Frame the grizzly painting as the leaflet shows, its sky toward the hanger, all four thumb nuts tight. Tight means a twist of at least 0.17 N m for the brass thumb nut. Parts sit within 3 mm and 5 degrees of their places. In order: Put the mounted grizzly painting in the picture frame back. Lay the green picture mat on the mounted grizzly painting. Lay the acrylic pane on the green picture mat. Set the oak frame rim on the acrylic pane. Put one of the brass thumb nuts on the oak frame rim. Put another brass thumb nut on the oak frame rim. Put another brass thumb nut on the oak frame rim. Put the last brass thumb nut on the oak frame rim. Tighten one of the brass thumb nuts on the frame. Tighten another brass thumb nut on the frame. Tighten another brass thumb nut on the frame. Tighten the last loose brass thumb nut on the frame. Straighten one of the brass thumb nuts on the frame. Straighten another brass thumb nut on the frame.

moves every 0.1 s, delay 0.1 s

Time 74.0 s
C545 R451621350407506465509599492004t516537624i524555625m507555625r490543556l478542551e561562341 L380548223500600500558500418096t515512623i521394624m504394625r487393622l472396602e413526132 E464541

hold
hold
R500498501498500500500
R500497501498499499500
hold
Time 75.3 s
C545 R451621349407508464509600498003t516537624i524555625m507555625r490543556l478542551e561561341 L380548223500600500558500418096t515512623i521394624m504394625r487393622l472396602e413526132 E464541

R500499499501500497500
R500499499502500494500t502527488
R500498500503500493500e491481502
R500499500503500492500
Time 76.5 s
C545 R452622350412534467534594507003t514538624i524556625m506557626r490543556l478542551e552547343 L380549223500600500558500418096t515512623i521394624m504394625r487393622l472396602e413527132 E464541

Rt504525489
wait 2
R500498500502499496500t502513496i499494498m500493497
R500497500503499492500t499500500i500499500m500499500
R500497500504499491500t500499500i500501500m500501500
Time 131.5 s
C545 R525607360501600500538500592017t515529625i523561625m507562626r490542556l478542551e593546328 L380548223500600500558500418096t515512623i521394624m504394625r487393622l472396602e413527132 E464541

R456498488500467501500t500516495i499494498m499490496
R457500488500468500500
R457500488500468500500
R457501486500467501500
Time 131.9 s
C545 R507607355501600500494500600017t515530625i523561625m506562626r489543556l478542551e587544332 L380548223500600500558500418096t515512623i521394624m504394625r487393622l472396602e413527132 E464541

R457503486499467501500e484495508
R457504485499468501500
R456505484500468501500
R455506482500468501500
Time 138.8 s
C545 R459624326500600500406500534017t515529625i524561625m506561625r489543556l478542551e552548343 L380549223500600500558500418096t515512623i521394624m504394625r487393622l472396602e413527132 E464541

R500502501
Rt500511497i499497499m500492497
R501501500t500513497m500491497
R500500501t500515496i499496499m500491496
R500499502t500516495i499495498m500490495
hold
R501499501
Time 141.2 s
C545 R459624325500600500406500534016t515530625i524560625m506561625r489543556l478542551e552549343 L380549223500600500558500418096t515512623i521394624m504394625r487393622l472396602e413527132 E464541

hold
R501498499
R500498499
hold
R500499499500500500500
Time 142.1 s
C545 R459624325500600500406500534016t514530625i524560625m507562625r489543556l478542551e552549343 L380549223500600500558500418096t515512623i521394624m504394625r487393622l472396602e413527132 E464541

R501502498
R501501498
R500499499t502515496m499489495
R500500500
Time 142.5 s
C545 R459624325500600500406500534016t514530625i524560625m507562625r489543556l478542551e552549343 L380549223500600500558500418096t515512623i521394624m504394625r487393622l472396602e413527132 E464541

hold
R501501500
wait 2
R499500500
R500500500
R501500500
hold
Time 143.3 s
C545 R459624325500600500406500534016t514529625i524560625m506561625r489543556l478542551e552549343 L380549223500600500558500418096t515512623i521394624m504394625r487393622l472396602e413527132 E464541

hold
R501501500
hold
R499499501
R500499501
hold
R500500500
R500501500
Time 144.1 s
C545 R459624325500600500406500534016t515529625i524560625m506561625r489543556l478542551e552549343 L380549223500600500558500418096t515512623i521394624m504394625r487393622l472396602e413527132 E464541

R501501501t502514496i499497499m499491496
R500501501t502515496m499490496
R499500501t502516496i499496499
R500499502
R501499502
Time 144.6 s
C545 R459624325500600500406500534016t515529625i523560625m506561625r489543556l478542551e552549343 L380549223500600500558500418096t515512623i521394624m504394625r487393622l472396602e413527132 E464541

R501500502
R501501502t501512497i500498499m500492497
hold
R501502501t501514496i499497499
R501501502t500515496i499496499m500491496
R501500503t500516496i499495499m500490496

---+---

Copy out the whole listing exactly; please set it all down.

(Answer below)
Frame the grizzly painting as the leaflet shows, its sky toward the hanger, all four thumb nuts tight. Tight means a twist of at least 0.17 N m for the brass thumb nut. Parts sit within 3 mm and 5 degrees of their places. In order: Put the mounted grizzly painting in the picture frame back. Lay the green picture mat on the mounted grizzly painting. Lay the acrylic pane on the green picture mat. Set the oak frame rim on the acrylic pane. Put one of the brass thumb nuts on the oak frame rim. Put another brass thumb nut on the oak frame rim. Put another brass thumb nut on the oak frame rim. Put the last brass thumb nut on the oak frame rim. Tighten one of the brass thumb nuts on the frame. Tighten another brass thumb nut on the frame. Tighten another brass thumb nut on the frame. Tighten the last loose brass thumb nut on the frame. Straighten one of the brass thumb nuts on the frame. Straighten another brass thumb nut on the frame.

moves every 0.1 s, delay 0.1 s

Time 74.0 s
C545 R451621350407506465509599492004t516537624i524555625m507555625r490543556l478542551e561562341 L380548223500600500558500418096t515512623i521394624m504394625r487393622l472396602e413526132 E464541

hold
hold
R500498501498500500500
R500497501498499499500
hold
Time 75.3 s
C545 R451621349407508464509600498003t516537624i524555625m507555625r490543556l478542551e561561341 L380548223500600500558500418096t515512623i521394624m504394625r487393622l472396602e413526132 E464541

R500499499501500497500
R500499499502500494500t502527488
R500498500503500493500e491481502
R500499500503500492500
Time 76.5 s
C545 R452622350412534467534594507003t514538624i524556625m506557626r490543556l478542551e552547343 L380549223500600500558500418096t515512623i521394624m504394625r487393622l472396602e413527132 E464541

Rt504525489
wait 2
R500498500502499496500t502513496i499494498m500493497
R500497500503499492500t499500500i500499500m500499500
R500497500504499491500t500499500i500501500m500501500
Time 131.5 s
C545 R525607360501600500538500592017t515529625i523561625m507562626r490542556l478542551e593546328 L380548223500600500558500418096t515512623i521394624m504394625r487393622l472396602e413527132 E464541

R456498488500467501500t500516495i499494498m499490496
R457500488500468500500
R457500488500468500500
R457501486500467501500
Time 131.9 s
C545 R507607355501600500494500600017t515530625i523561625m506562626r489543556l478542551e587544332 L380548223500600500558500418096t515512623i521394624m504394625r487393622l472396602e413527132 E464541

R457503486499467501500e484495508
R457504485499468501500
R456505484500468501500
R455506482500468501500
Time 138.8 s
C545 R459624326500600500406500534017t515529625i524561625m506561625r489543556l478542551e552548343 L380549223500600500558500418096t515512623i521394624m504394625r487393622l472396602e413527132 E464541

R500502501
Rt500511497i499497499m500492497
R501501500t500513497m500491497
R500500501t500515496i499496499m500491496
R500499502t500516495i499495498m500490495
hold
R501499501
Time 141.2 s
C545 R459624325500600500406500534016t515530625i524560625m506561625r489543556l478542551e552549343 L380549223500600500558500418096t515512623i521394624m504394625r487393622l472396602e413527132 E464541

hold
R501498499
R500498499
hold
R500499499500500500500
Time 142.1 s
C545 R459624325500600500406500534016t514530625i524560625m507562625r489543556l478542551e552549343 L380549223500600500558500418096t515512623i521394624m504394625r487393622l472396602e413527132 E464541

R501502498
R501501498
R500499499t502515496m499489495
R500500500
Time 142.5 s
C545 R459624325500600500406500534016t514530625i524560625m507562625r489543556l478542551e552549343 L380549223500600500558500418096t515512623i521394624m504394625r487393622l472396602e413527132 E464541

hold
R501501500
wait 2
R499500500
R500500500
R501500500
hold
Time 143.3 s
C545 R459624325500600500406500534016t514529625i524560625m506561625r489543556l478542551e552549343 L380549223500600500558500418096t515512623i521394624m504394625r487393622l472396602e413527132 E464541

hold
R501501500
hold
R499499501
R500499501
hold
R500500500
R500501500
Time 144.1 s
C545 R459624325500600500406500534016t515529625i524560625m506561625r489543556l478542551e552549343 L380549223500600500558500418096t515512623i521394624m504394625r487393622l472396602e413527132 E464541

R501501501t502514496i499497499m499491496
R500501501t502515496m499490496
R499500501t502516496i499496499
R500499502
R501499502
Time 144.6 s
C545 R459624325500600500406500534016t515529625i523560625m506561625r489543556l478542551e552549343 L380549223500600500558500418096t515512623i521394624m504394625r487393622l472396602e413527132 E464541

R501500502
R501501502t501512497i500498499m500492497
hold
R501502501t501514496i499497499
R501501502t500515496i499496499m500491496
R501500503t500516496i499495499m500490496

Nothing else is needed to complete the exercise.